Department of Bioinformatics, Institute of Biochemistry and Biophysics, University of Tehran, Tehran, Iran.
Department of Computer Science and Information Technology, Institute for Advanced Studies in Basic Sciences (IASBS), 45137-66731, Zanjan, Iran.
Sci Rep. 2022 Jan 10;12(1):410. doi: 10.1038/s41598-021-04448-5.

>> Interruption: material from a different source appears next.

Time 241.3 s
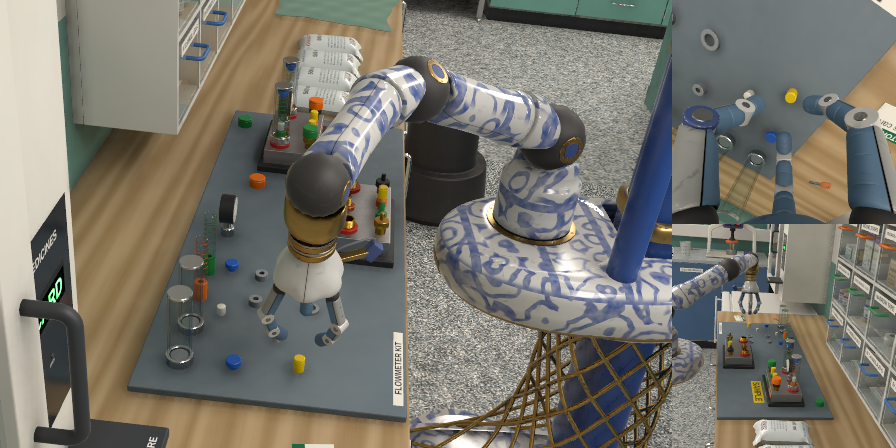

Despite considerable advances obtained by applying machine learning approaches in protein-ligand affinity predictions, the incorporation of receptor flexibility has remained an important bottleneck. While ensemble docking has been used widely as a solution to this problem, the optimum choice of receptor conformations is still an open question considering the issues related to the computational cost and false positive pose predictions. Here, a combination of ensemble learning and ensemble docking is suggested to rank different conformations of the target protein in light of their importance for the final accuracy of the model. Available X-ray structures of cyclin-dependent kinase 2 (CDK2) in complex with different ligands are used as an initial receptor ensemble, and its redundancy is removed through a graph-based redundancy removal, which is shown to be more efficient and less subjective than clustering-based representative selection methods. A set of ligands with available experimental affinity are docked to this nonredundant receptor ensemble, and the energetic features of the best scored poses are used in an ensemble learning procedure based on the random forest method. The importance of receptors is obtained through feature selection measures, and it is shown that a few of the most important conformations are sufficient to reach 1 kcal/mol accuracy in affinity prediction with considerable improvement of the early enrichment power of the models compared to the different ensemble docking without learning strategies. A clear strategy has been provided in which machine learning selects the most important experimental conformers of the receptor among a large set of protein-ligand complexes while simultaneously maintaining the final accuracy of affinity predictions at the highest level possible for available data. Our results could be informative for future attempts to design receptor-specific docking-rescoring strategies.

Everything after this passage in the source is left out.